Apr 04, 2005 10:32
last nite was awesome. i haven't had that much fun in a while. yeah im going to the dmv in a little bit. im just bored, oh yeah im getting a lexus either today or tommorow. defiently. cant wait im gonna hook it up and shit. it's like a light gold color, and the interior is straight so i should be happy. finally after all this time, i get my whip. i just need to save enough money to get it registered and what not. the first thing im gonna do is drive to miami and spend the weekend there near south beach. i have it all planned. also in a month or so im moving out to those pinelakes apartments. cant wait. im finally back on my feet and there is no greater feeling, trust me.

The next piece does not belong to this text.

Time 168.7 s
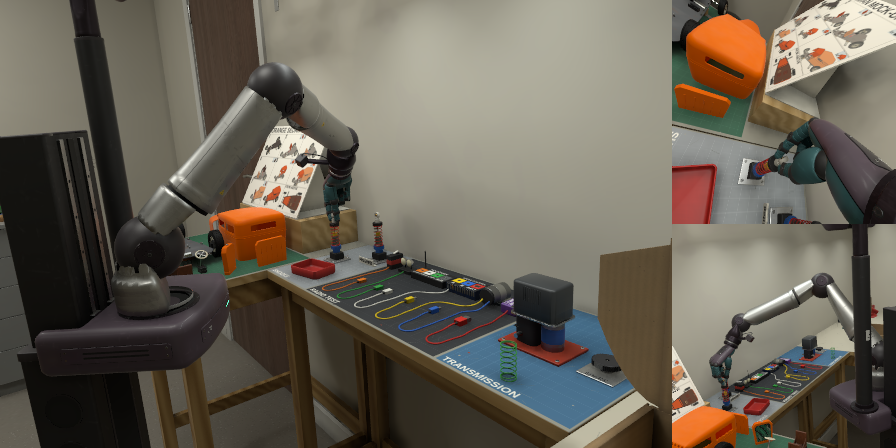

i was thinking about it yesterday and i really regreted not being able to go to prom. but i found someone who needs a date. and i couldn't be happier. i mean it's not exactally who i wanted to go with but, paris hilton doesn't return my phone calls. im so happy with all that i have accomplished over the passed month. i mean i do have somethings im not happy about but i'll get over it soon. i hate this feeling of being weak. but whatever, i'll just fix it with my future success. i know im going to look back on this period of my life and be like, wow im so much better than that. and after thinking about it, i remember my place. so i leave you with this;
the man marrys a wife
the wife has the child
the child plays with the dog
the dog chases the cat
the cat chases the mouse
the mouse eats the cheese
but the cheese, the cheese stands alone.
and im the cheese, but its ok i've always known that. ever since highschool i've known that. and i have no problem with it at all. it's just me. sure i have a few "friends" but when im alone im always in good company. and i think i'll just leave it like that. i mean who am i to mess with destiny. i was brought into this world alone and i will leave this world alone. and it's time for me to once again except that.